Using a reference means that there's no copy involved. If you had:
Books(const Books source)
Then the argument the caller passes would have to be copied to source. If you use a reference instead, no copy is made. This provides better performance. With small amounts of data it doesn't matter much, because it's a simple class with no large amount of data. But with more complex classes, copying can be expensive. Using references avoids that problem.
However, in the case of copy constructors, avoiding a copy is vital. Not for performance reasons, but by the fact that copying involves a copy constructor. When the copy constructor gets called, another copy would have to be made if a reference was not used. That means another call to a copy constructor. There, yet another copy would have to be made. Yet another call to a copy constructor.
As you can imagine, this would result in an infinite amount of copy constructor calls. By using a reference this situation is avoided.
Read about copy constructors: http://www.cplusplus.com/articles/y8hv0pDG/
It is passing in a reference to the Books source object. That it all.
I hope this helps.
Can some body tell me the reason why we usually put const and & with some object which is passed in the constructor for example.
Book::Book(const Date &date);
The confusion that i have here is that usually & sign is used in the some function because the value is passed by reference and whatever changes happen to that variable in the function should reflect afterwards. But on the other hand const says that no assignment can be done to that variable.
If some body have some good idea about that please let me know the reason for that.

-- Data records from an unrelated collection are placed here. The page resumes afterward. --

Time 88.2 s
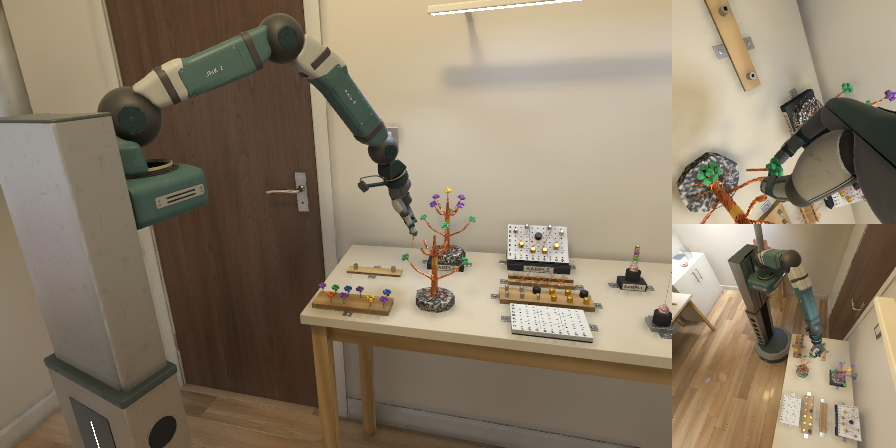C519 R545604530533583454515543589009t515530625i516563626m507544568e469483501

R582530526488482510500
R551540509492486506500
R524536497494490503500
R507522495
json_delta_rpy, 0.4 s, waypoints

This is done to avoid an unnecessary copy. Take, for example, the following code:
Book::Book(Date date):
date_(date)
{
}
When you call this constructor it will copy date twice, once when you call the constructor, and once when you copy it into your member variable.
If you do this:
Book::Book(const Date &date):
date_(date)
{
}
date is only copied once. It is essentially just an optimisation.
The most common alternative is to pass by value:
Book::Book(Date date);
Passing by const reference prevents the parameter date from being copied when the parameter you pass is already a Date. Copying objects can be unnecessary, can be costly to perform, or it could result in a sliced object (and the incorrect results).

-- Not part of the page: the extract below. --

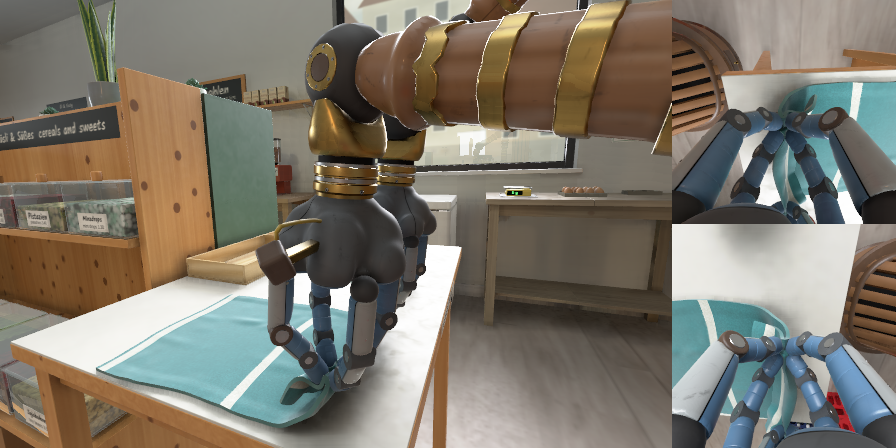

'Slicing' is basically demotion of an object's type via copy to its base. For a polymorphic type, this can actually change its behavior because the parameter would be copied as its base (Date), and then calls to its polymorphic interfaces would be different because the implementation has changed (e.g. its virtual methods would use the base's implementation instead).
It means that you pass the object via refrence (as you noted), but the object itself cannot be changed from the function (ctor in this case).
The reason for this could be:
you do not want to copy the full object, to make your code more efficient
you do not want to accidentially change the passed-in object
you want to be able to use the function with unnamed temporaries
you want to be able to pass objects that derive from the noted type (Date in this case)
For the third point, consider:
Book b(Date());
It's typically a performance optimization for input parameters. If you omit the '&' the parameter is accepted by value and the input object will have to be copied before being passed to the function. Passing by reference bypasses the copy.
In c++, when you have a parameter type of a function be something like const Type&, what you are doing is allowing a user to pass some value in by reference - A pointer to the value is implicitly passed in, but for ease of use, the compiler allows you to treat it as if it was a value.
In some cases, the compiler can also optimize it so that no pointer is used at all, and the function can refer directly to the memory of the value.
The reason that const is used is to safeguard yourself from altering memory that the user doesn't expect you to alter, and also to have it still work if the user passes in a const variable.
A const reference is a way of passing the data to the class without copying the data to a local copy, and still guaranteeing that the original object won't be modified by the function.